Sentiment Analysis of Tweets
College:
The Dorothy and George Hennings College of Science, Mathematics, and Technology
Major:
Computer Science
Faculty Research Advisor(s):
Ching-yu Huang
Abstract:
This project will utilize machine learning to capture emotion values from 3 large datasets of tweets. The first dataset is based on hate speech/cyberbullying tweets, the second dataset is based on a more general collection of tweets, and the third dataset is related to the Covid-19 hashtag. The hate speech dataset includes an ID and the Tweet as attributes, the general dataset includes the ID, the Tweet, and a label, and the covid-19 dataset includes 10 attributes including the Tweet and a unique Username, but not all will likely be used as they are unrelated to the sentiment of the tweet. The goal of this project will be to be able to correctly predict the sentiments of tweets with a high degree of accuracy, likely around 80% barring extreme processing times.

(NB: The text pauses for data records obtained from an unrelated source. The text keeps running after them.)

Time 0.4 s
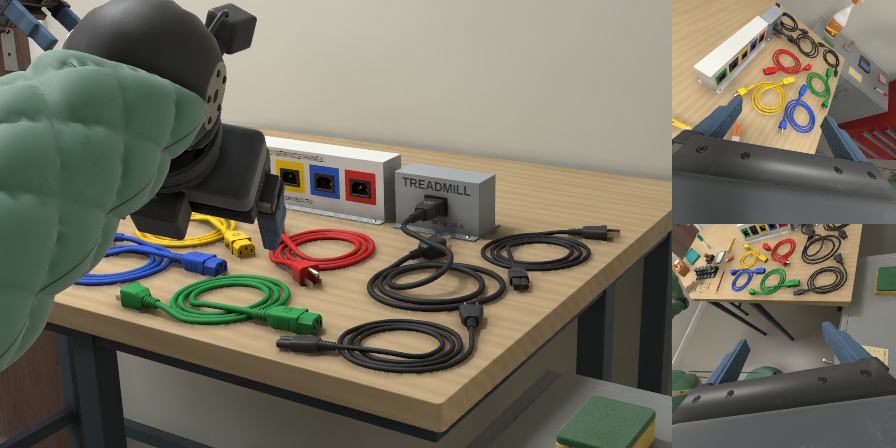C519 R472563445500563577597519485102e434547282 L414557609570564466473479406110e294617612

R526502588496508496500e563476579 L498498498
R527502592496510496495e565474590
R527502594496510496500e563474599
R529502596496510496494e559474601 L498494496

The data mining process to be used is called sentiment analysis and quantifies emotions like rage or joy as negative (1) or positive (0) values. Machine learning techniques in the deep learning and natural language processing areas will be used, with a pretrained model like the BERT model. A tokenizer import will be used that provides “tokens” which are subsets of a phrase or sentence that conveys the sentiment of the total phrase/sentence. Python programming will be used for our machine learning purposes and the Kean University Obi2 database will be used for data storage and retrieval using MySQL.